The authors must discuss with a higher level of detail why the ADC is correlated to some clinical outcomes whether D is not. Are D and ADC correlated? Please clarify this aspect

Furthermore, f is correlated to the overall survival but these results can be biased by the estimation errors that occur when a bi-exponential IVIM model is fitted. I recommend the author to introduce a further limitation of their work – the use of least-square fitting that can introduce biases for the estimation of f and D*- and state how this can be improved using recent Bayesian approaches such as – as examples - those described in the following papers:

  • Gustafsson, O., Montelius, M., Starck, G., & Ljungberg, M. (2018). Impact of prior distributions and central tendency measures on Bayesian intravoxel incoherent motion model fitting. Magnetic resonance in medicine, 79(3), 1674-1683.
  • Lanzarone, E., Mastropietro, A., Scalco, E., Vidiri, A., & Rizzo, G. (2020). A novel bayesian approach with conditional autoregressive specification for intravoxel incoherent motion diffusion‐weighted MRI. NMR in Biomedicine, 33(3), e4201.

Author Response

Please see the attachment.

Author Response File: Author Response.pdf

Round 2

Reviewer 2 Report

I want to thank the authors for the work done on the manuscript. The paper was improved after the first review step and I think it is suitable for publication with few further changes.
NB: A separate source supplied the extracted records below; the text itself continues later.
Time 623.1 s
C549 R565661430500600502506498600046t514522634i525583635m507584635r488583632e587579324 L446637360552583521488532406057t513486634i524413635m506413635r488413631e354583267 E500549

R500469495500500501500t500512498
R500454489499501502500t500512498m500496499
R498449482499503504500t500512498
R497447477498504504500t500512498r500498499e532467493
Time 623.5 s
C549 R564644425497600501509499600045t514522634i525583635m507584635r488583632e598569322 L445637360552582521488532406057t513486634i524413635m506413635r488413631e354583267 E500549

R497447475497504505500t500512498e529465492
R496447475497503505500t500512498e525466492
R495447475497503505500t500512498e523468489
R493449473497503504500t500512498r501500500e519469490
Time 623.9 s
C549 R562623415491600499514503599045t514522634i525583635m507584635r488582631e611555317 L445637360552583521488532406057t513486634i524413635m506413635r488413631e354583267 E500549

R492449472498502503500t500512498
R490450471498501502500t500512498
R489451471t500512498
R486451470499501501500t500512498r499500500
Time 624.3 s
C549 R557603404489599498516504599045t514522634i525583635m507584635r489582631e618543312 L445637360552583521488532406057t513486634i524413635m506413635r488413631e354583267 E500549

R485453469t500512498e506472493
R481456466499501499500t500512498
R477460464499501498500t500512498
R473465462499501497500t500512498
I would suggest the authors not include into the abstract the results that are not significant after Bonferroni correction.

Author Response

Dear Editor and reviewer:

Thank you for the positive comments.

The readers may not understand the conclusion if ADC was removed due to nonsignificance after Bonferroni correction, so we add the description of Bonferroni correction in the abstract result to remind the readers the issues of multiple comparisons.

Moreover, Kep and slope were still significant after Bonferroni correction was performed (P < 0.005).

Thank you again for consideration of this manuscript.